Our instructor, Bodhi, was a man with a man bun, a mysterious tattoo of a squid on his ankle, and the calming voice of someone who had never paid taxes. He made us breathe in through our third eyes and out through our past trauma.
“Feel your inner light,” he whispered.
“My inner light just pulled a hamstring,” Mylene groaned, wobbling in warrior pose. She was groaning on the floor next to me, muttering about her soldier husband’s return. "He’s been home three days. He hasn’t done a single dish. All he does is drink root beer and order meat lovers pizza. I get it, war zone—but this is a laundry zone. I’m drowning in socks."
"Give him time," I whispered between downward dogs. "He went from combat boots to baby bottles. That messes with a man’s soul."
“I think my left lung is stuck in downward dog,” Jhing Jhing added.
I tried to focus. Stretch. Breathe. But my mind kept spinning back to the key. The vault. My father’s words.
Halfway through corpse pose, Mylene blurted out, “I don't like his beard at all.”
We all turned to look at her.
“And let me guess—he expects the house to clean itself and beer to fall from the sky?” I asked.
“Exactly,” she huffed. “Last time he got mad I didn’t stock his favorite junk food. Said he fought for freedom and should be free to not clean.”
“That’s not freedom. That’s fungus,” I said. “He lived in a war tent, of course his attitude’s different. Give him time. Or give him chores.”
Jhing Jhing, meanwhile, had a different kind of battlefield. "My new van has a personality. I swear. It moans when I reverse, like a ghost with joint pain. And don’t get me started on my new oven toaster. It beeped at me twice this morning and then exploded my cinnamon rolls. I think it's possessed."
We laughed. The kind of laugh that felt like untying knots.
I was just starting to feel the zen settle in when Maya—my ever-blabbermouth daughter—announced, mid-cobra pose, in her usual unfiltered fashion, piped up, “Tell them about the box, Mom.”
I froze.
“What box?” Mylene asked, adjusting her mat.

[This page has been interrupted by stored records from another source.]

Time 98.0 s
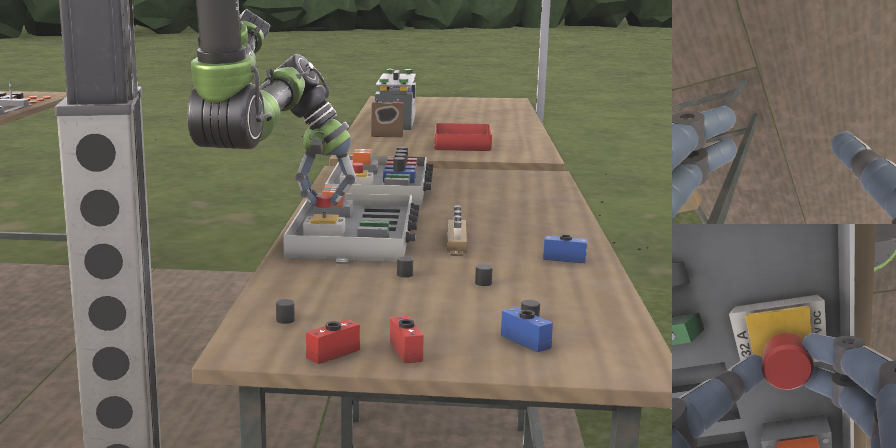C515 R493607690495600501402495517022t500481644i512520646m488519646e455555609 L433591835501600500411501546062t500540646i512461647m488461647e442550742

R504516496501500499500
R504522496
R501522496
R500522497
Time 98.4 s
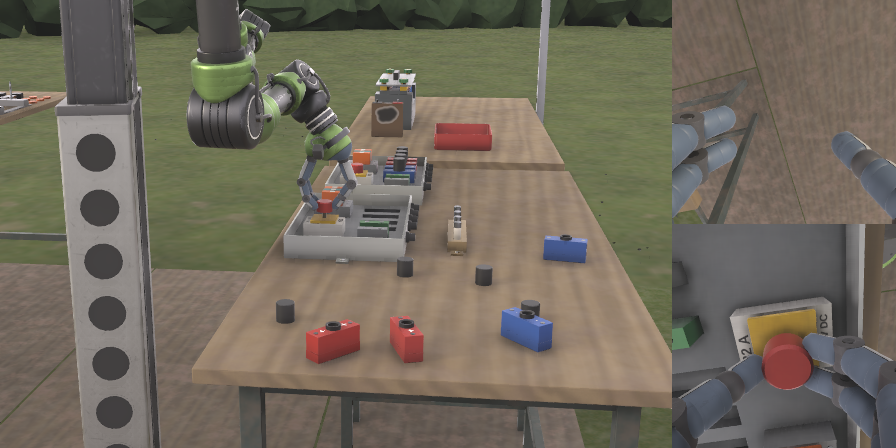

Everyone turned. Of course, I told them about the box but lied about me being targeted or that I am also Leon Darrow.
I sighed. "Yes. It's... possibly from Dorothy. Or one of her drama-loving associates."
Mylene perked up. "It has to be Dorothy. Or maybe her mafia friend. You know she’s connected, right? Girl had a bodyguard who used to be a cage fighter in Serbia."
"That was a rumor," I reminded her.
"Still counts," Mylene insisted. "And look. We can help. I’m tired of laundry. I need a mission."
Jhing Jhing sat up straighter, sweat-glowing and inspired. "What we need is recon. We activate the Gossip Mom Network. Dads never know anything, but moms—moms hear everything. PTA meetings are just spy cells with bake sales."
Mylene nodded enthusiastically. "I’ll talk to my cousin who works for that aesthetician Dorothy sees. She might spill. Or at least drop a name or a strange transaction."
“Was she even back from the mental ins—”
“She was back. My cousin’s friend who works there gossiped about how she bribed the director.” Mylene rolled her eyes like she was attacked by ‘I’m-Cumming-Attitude.’”
"That's good to hear. Because I," Jhing Jhing said dramatically, flipping her towel over her shoulder like it was a cape, "will infiltrate the Elite Gossiper Club. It’s invitation only, but my lashes are strong enough to get me in. I’ll wear my gold heels. The ones that scream betrayal and brunch."
I laughed, then stopped laughing. They were serious. Deadly serious.
"Fine," I said. "Spy away. But no hacking. And no glitter bombs. Again."
By Tuesday, we had unofficially declared war—with lattes in one hand and leggings in the other.
Mylene and Jhing Jhing were absolutely thriving in their newly appointed roles as Investigators-in-Chief. The two of them hadn’t been this energized since the last Parent Council election went nuclear over snack duties.
Mylene, of course, insisted we call the operation “Mission Lipstick.”